Ele também acertou no timing e no conceito do videoclipe de “Vivência”, feito em parceria com o BK. Sua forma simples, no melhor estilo quarentena, foi essencial para conquistar o prêmio Los Angeles Internacional Music Video Festival (LAMV), na categoria de melhor videoclipe brasileiro. “Tava todo mundo meio desanimado, querendo no mínimo lançar arte, lançar música”, observa Ramonzin, que é complementado por BK: “o clipe foi feito bem no começo da pandemia, e era um período de muito medo, tá ligado!? A gente não sabia como ia ser esse lance de se locomover e fazer as coisas acontecer. Tipo assim, o mais maneiro do clipe ter sido indicado foi isso: foi um mano só lá me filmar, um mano foi lá filmar ele, e depois se juntou as imagens. O resultado foi muito. O trabalho foi perfeito, e o desdobramento da perfeição foi isso: a indicação… Los Angeles”.

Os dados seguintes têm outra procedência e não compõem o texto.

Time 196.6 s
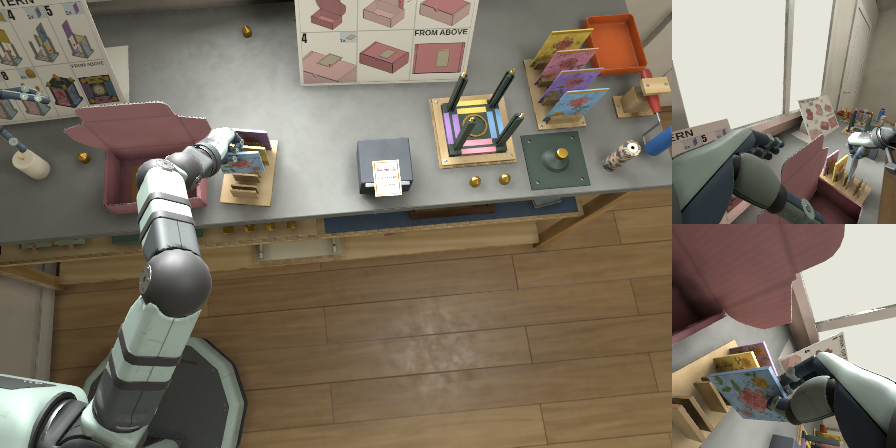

Talvez essa seja a música que define o trabalho de Ramonzin. Nela está depositada as diversas experiências dele como pai, filho, preto e periférico. Porém as ideias e ideais não ficam restritas a ela. “Carnaval eterno” também mostra sua personalidade, inclusive de amante da folia, e “Gueto Feroz” ressalta o poder e a riqueza cultural da quebrada, tendo o funk como direcionamento [que faz os falantes do carro estremecer]. No conjunto da obra, “Arteiro” é conciso. Diverso. E extremamente necessário, pelo que é abordado e por sua estrutura rítmica.
“Eu cada vez mais intendo a força que as palavra têm. Eu não tenho uma referência específica sobre palavras que foram cruciais na minha vida, porque eu to sempre ouvindo coisas importantes de pessoas que estão do meu lado. Muitos tem palavra, né, ma poucas sabem como usar”.